Hibernating bears have evolved to add as much fat as possible each fall so they can survive several months without eating. But just how do they do that without any health repercussions? This mystery is one researchers at Washington State University are trying to unravel.
“When people gain weight, or add a lot of fat, they can become diabetic or suffer other health consequences,” said Heiko Jansen, associate professor of integrative physiology and neuroscience at WSU. “But bears don’t, they’re perfectly adapted to the hibernation/activity cycle.”
For the first time, WSU scientists were able to confirm that bears are completely resistant to insulin during hibernation, meaning any sugar in their bloodstream just stays there and doesn’t break down. But that insulin-resistant status is reversible as the bears’ metabolism restarts when they come out of hibernation.
“Scientists have guessed this is the case for years, but this is the first time anybody has been able to prove it,” Jansen said.
In addition to the insulin finding, the research team wanted to learn how bears’ appetites change so tremendously throughout the year. They don’t eat at all through the winter without feeling hungry. And when they wake up, they don’t act desperately hungry.

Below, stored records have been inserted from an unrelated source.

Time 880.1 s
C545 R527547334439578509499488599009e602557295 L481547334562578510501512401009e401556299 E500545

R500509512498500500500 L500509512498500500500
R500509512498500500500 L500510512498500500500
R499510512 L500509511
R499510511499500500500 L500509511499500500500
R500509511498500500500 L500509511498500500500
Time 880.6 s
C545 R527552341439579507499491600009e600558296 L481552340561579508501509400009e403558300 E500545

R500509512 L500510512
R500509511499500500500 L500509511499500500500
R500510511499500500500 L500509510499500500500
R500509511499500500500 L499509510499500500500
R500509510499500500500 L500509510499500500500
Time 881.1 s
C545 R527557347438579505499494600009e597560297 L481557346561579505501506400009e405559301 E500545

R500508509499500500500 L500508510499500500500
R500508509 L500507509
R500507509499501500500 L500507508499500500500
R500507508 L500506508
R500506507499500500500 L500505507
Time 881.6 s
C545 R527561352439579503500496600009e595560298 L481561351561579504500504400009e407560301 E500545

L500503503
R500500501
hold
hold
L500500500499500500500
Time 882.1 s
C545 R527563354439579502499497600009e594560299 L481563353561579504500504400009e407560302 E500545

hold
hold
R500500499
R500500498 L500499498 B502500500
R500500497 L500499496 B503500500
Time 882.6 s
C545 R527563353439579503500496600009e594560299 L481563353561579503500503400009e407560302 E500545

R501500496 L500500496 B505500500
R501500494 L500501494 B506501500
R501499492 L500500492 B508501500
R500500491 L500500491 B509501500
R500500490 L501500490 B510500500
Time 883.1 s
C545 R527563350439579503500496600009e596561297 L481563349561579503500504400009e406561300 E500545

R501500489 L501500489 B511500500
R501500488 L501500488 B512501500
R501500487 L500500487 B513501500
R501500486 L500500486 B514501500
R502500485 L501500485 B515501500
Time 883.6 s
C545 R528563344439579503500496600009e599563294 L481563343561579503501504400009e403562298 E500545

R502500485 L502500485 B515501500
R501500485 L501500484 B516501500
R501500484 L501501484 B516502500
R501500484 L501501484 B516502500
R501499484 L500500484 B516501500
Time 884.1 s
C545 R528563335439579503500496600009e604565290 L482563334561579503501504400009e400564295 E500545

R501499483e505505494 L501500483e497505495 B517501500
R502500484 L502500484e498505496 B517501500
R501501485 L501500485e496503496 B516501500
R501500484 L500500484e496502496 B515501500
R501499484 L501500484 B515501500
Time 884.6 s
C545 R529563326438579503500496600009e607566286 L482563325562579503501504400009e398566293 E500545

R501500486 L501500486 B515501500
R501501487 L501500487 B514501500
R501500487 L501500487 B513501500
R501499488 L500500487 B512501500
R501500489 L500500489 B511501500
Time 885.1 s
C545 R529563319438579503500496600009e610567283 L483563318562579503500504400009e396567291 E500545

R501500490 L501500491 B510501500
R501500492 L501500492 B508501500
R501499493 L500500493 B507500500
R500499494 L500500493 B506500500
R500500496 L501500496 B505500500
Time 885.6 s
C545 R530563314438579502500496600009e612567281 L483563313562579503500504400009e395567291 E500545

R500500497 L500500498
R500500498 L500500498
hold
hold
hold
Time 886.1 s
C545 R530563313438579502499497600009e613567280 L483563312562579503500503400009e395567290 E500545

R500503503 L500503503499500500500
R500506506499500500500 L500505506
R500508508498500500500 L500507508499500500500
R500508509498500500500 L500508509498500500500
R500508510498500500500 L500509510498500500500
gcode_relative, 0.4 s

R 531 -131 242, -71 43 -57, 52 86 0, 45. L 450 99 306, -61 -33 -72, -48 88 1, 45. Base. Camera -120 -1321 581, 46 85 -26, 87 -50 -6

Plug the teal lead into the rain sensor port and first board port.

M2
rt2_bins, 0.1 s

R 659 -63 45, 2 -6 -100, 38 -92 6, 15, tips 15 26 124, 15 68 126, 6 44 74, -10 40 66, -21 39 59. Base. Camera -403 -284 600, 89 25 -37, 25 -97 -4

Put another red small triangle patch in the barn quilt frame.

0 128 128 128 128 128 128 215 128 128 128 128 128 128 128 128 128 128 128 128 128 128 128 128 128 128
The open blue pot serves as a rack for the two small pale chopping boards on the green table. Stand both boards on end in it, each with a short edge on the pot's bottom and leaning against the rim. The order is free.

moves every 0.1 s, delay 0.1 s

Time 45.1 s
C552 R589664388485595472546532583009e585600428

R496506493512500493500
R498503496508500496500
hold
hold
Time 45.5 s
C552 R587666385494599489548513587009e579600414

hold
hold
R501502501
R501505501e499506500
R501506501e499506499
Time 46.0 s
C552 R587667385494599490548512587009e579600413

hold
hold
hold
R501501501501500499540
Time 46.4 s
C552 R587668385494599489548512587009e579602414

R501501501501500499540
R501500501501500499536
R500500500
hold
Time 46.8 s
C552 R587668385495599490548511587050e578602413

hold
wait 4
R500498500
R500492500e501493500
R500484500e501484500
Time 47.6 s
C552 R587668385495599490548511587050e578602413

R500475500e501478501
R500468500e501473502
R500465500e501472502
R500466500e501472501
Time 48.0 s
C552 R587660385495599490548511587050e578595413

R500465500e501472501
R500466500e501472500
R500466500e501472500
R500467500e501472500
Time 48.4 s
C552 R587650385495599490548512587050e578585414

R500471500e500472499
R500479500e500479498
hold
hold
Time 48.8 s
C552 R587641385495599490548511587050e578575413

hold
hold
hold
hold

But, in late summer, they become ravenous as they begin to build up their fat stores for the coming winter. By October, they slow their intake down again before going back into hibernation, Jansen said.
Hunger is suppressed in bears, as in humans, with the hormone leptin, he said.
“We found that in August we could give bears leptin and it had no impact,” Jansen said. “They still ate all the time. So, we figured out that it’s because their brains change over time. By late fall, they’re sensitive to leptin again and it works to suppress their appetites for the winter. They have developed a very complex system for adapting to their environment.”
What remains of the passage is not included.